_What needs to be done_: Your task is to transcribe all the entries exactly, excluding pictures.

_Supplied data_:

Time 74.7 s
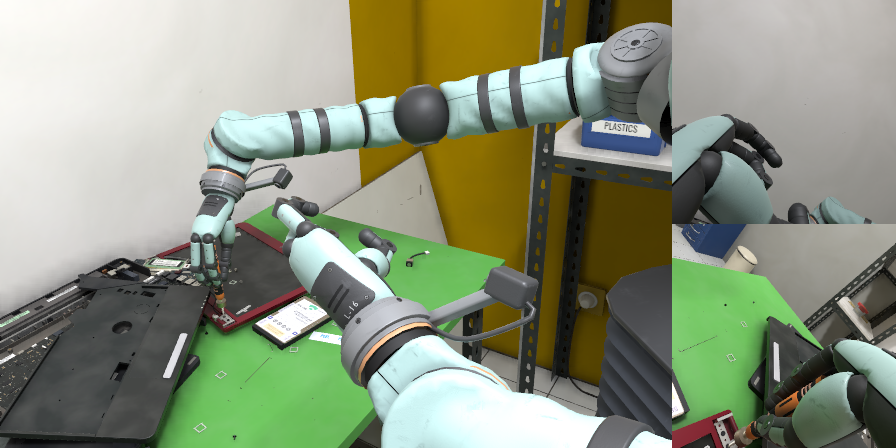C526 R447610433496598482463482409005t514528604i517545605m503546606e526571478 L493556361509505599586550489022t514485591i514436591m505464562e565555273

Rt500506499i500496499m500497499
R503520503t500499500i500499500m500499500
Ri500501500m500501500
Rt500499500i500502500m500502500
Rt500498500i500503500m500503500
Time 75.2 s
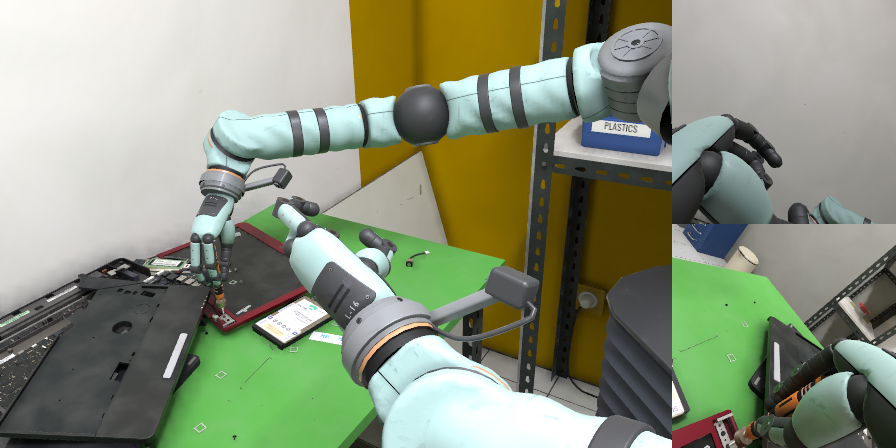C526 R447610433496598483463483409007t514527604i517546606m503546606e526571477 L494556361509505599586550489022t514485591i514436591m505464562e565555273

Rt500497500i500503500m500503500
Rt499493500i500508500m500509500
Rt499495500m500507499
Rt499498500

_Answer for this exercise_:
Time 74.7 s
C526 R447610433496598482463482409005t514528604i517545605m503546606e526571478 L493556361509505599586550489022t514485591i514436591m505464562e565555273

Rt500506499i500496499m500497499
R503520503t500499500i500499500m500499500
Ri500501500m500501500
Rt500499500i500502500m500502500
Rt500498500i500503500m500503500
Time 75.2 s
C526 R447610433496598483463483409007t514527604i517546606m503546606e526571477 L494556361509505599586550489022t514485591i514436591m505464562e565555273

Rt500497500i500503500m500503500
Rt499493500i500508500m500509500
Rt499495500m500507499
Rt499498500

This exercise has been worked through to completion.